Rozdział dedykuję Mai Bartosiewicz , Ninde , tak w podziękowaniu (Ty już tam wiesz za co xD), Magdzie, (Nie)Zboczonej, Bad-Apple , Lise-Lotte i Werze , bo właściwie dzięki ich komentarzom miałam motywację do pisania nowego rozdziału, bardziej pozytywnego xD. *** Michelle Rano obudziłam się w objęciach mojego mężczyzny. Slash delikatnie gładził mnie po policzku i uśmiechał się szczerze. -Dzień dobry...- wyszeptał mi do ucha i lekko musnął moje usta.

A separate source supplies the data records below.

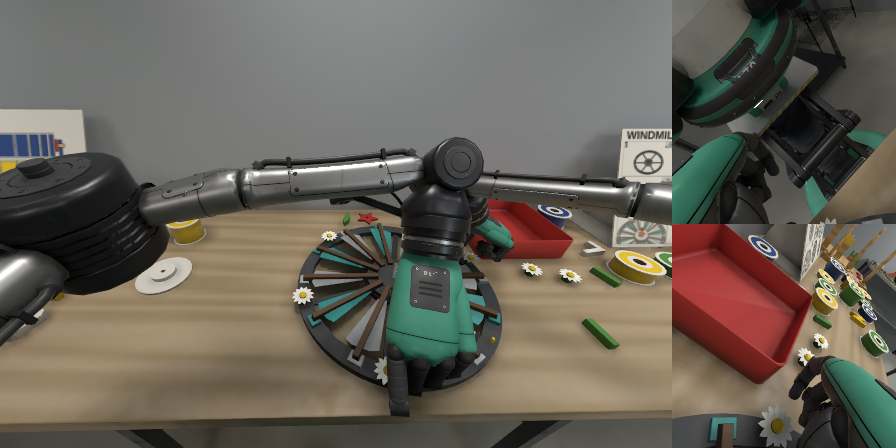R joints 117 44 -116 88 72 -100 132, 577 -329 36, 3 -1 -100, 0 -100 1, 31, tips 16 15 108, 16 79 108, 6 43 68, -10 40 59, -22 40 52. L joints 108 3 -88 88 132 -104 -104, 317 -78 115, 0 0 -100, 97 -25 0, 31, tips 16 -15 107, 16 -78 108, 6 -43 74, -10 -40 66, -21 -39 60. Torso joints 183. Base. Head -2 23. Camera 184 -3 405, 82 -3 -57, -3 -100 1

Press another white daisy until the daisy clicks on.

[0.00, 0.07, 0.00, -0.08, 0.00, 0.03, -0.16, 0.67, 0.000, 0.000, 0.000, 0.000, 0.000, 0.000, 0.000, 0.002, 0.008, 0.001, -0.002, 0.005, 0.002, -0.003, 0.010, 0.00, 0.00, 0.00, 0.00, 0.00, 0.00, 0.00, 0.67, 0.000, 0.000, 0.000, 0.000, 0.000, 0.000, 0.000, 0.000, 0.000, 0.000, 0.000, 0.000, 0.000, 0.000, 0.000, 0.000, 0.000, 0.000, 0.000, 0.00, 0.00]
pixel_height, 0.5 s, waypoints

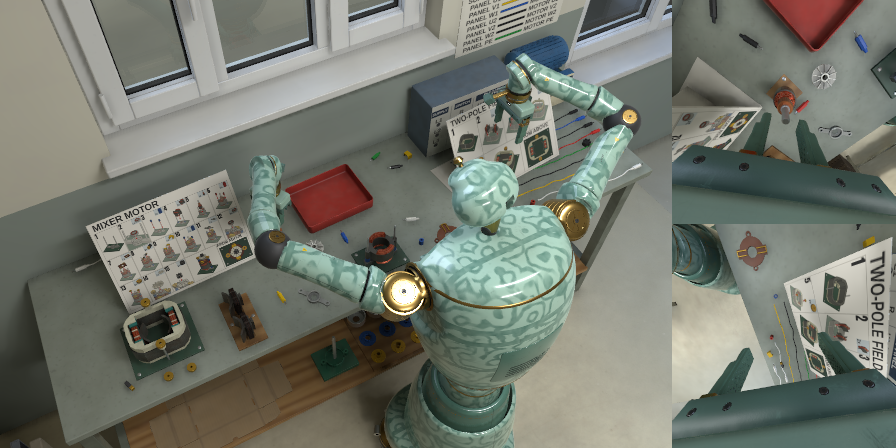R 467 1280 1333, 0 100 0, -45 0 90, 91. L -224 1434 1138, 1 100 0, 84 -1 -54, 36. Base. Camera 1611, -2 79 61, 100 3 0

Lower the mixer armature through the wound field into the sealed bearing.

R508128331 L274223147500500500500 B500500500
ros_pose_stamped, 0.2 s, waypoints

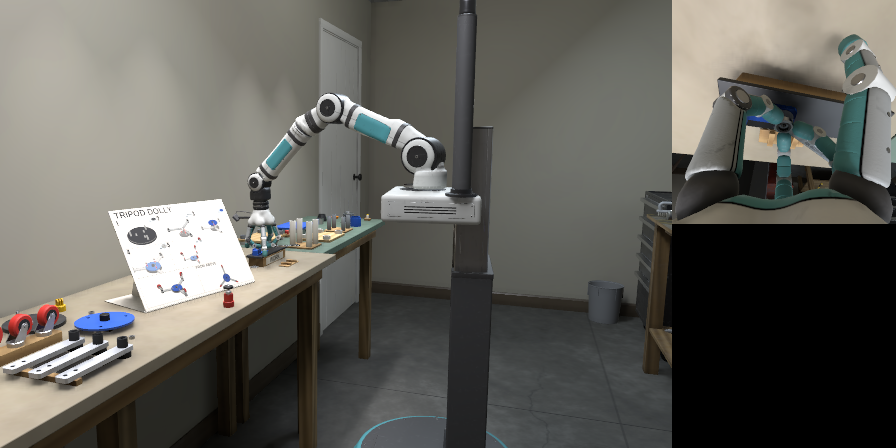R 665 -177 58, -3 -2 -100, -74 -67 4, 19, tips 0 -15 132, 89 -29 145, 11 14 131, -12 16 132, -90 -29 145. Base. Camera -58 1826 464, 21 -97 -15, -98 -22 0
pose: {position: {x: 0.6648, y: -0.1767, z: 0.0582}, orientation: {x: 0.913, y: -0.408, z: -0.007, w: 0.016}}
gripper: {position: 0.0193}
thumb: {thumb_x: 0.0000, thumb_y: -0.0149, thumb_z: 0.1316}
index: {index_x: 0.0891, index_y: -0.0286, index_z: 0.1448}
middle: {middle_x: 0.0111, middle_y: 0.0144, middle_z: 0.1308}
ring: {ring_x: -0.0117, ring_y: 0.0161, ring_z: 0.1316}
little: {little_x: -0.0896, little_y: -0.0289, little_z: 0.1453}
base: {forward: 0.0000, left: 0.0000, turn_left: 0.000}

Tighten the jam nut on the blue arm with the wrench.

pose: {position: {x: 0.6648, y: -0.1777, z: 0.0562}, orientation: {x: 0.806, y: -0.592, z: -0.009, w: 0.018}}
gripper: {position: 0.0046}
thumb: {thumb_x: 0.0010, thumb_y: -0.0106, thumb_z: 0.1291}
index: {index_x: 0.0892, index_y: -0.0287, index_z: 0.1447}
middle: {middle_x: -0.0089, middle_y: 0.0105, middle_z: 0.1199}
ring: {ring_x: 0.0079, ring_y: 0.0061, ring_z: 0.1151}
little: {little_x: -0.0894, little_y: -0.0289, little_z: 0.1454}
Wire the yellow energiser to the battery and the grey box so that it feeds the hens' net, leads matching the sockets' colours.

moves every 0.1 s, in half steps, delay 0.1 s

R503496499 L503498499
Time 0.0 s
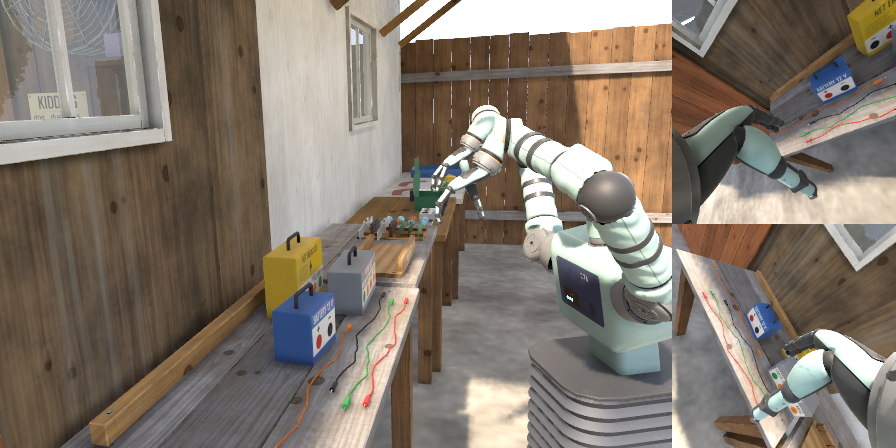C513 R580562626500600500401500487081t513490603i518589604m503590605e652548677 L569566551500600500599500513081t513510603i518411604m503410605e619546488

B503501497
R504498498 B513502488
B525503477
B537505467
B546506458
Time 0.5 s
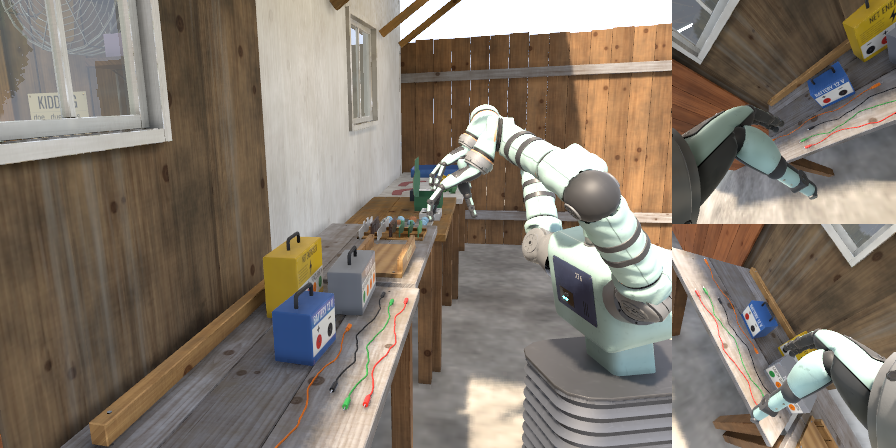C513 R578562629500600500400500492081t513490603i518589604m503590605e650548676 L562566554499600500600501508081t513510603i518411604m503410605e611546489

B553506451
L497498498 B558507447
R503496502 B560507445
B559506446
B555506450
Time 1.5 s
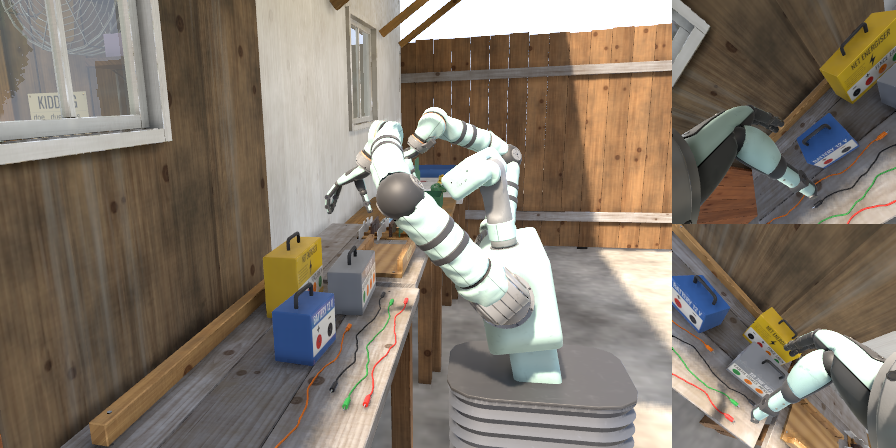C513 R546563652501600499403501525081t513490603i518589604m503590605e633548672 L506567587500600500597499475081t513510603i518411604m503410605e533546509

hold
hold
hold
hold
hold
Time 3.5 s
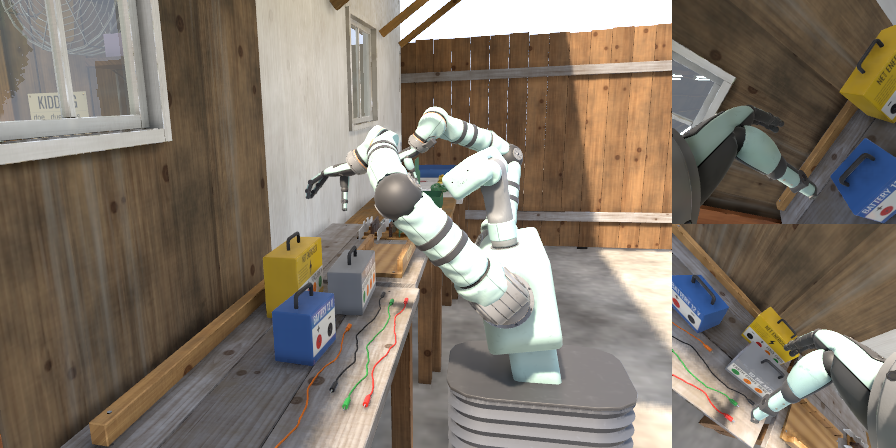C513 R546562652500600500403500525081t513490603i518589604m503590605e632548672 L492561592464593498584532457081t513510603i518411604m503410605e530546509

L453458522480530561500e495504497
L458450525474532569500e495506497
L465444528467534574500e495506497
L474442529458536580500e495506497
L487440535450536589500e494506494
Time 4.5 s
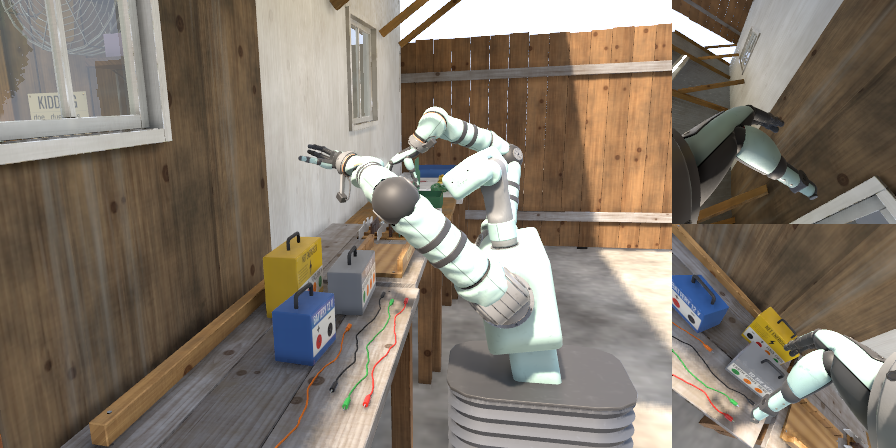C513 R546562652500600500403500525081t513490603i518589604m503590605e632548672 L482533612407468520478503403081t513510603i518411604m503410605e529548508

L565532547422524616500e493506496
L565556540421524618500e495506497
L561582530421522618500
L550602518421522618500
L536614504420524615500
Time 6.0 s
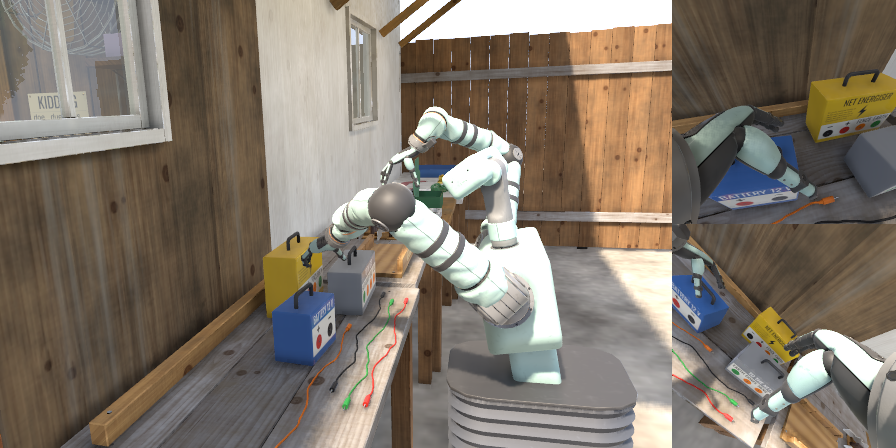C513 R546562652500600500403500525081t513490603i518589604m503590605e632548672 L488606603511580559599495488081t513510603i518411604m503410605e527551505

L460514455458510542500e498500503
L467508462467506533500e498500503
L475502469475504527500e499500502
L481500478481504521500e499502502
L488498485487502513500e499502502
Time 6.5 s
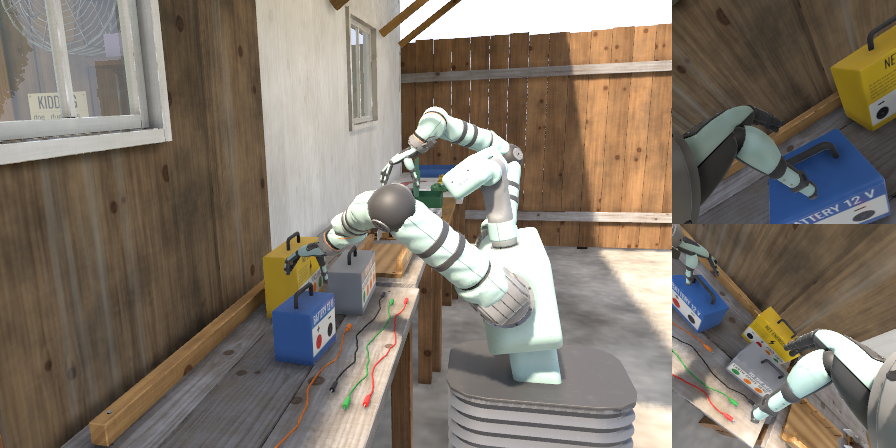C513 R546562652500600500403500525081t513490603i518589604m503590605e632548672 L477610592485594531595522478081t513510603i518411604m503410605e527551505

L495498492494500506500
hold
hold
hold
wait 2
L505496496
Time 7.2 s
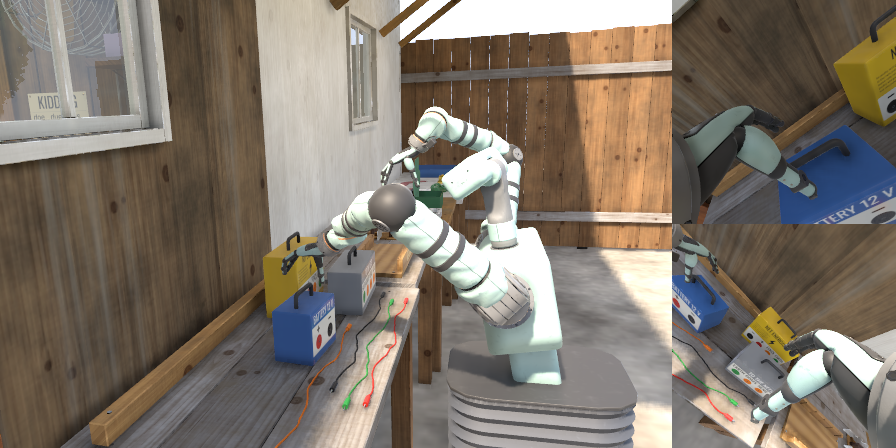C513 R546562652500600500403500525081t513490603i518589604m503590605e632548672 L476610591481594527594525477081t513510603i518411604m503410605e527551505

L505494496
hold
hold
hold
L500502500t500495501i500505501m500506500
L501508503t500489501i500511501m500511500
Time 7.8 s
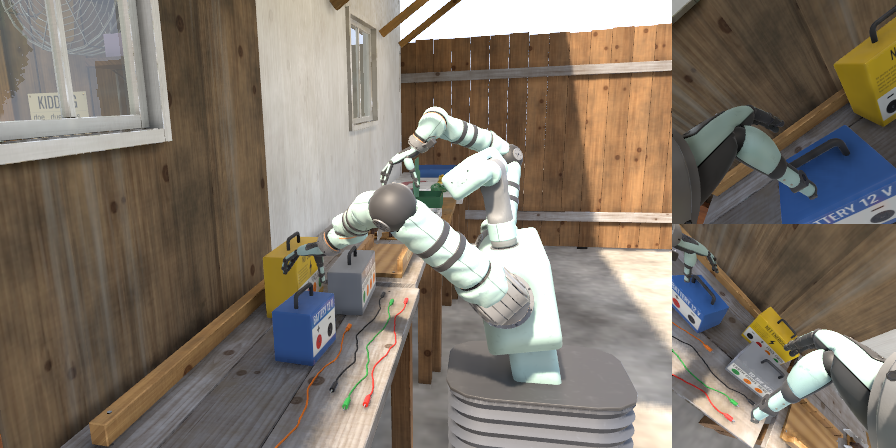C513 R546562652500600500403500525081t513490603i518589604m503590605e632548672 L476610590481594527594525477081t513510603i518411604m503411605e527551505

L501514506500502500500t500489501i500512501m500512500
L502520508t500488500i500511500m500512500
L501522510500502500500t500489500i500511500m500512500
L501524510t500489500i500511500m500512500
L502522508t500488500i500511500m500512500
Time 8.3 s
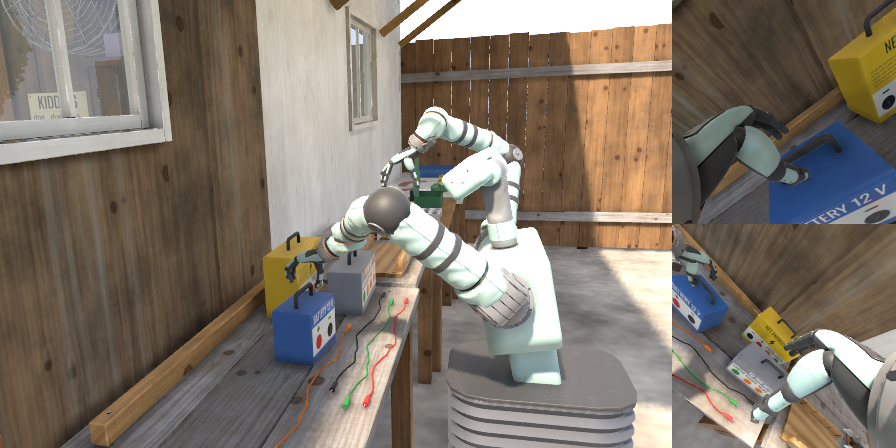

Odwzajemniłam pocałunek i przyciągnęłam go bliżej, obejmując rękoma za szyję. W momencie kiedy Slash znalazł się nade mną do pokoju weszła Kate. Natychmiast się od siebie oderwaliśmy i szczelniej okryliśmy się kołdrą. Kate wpatrywała się w nas z szeroko otwartymi oczami rozdziawioną buzią. -Przepraszam...ale...ekhm...na dole czekają wasi przyjaciele, chcą obgadać sprawy powrotu.- powiedziała, błądząc wzrokiem po ścianach. -Jasne, zar...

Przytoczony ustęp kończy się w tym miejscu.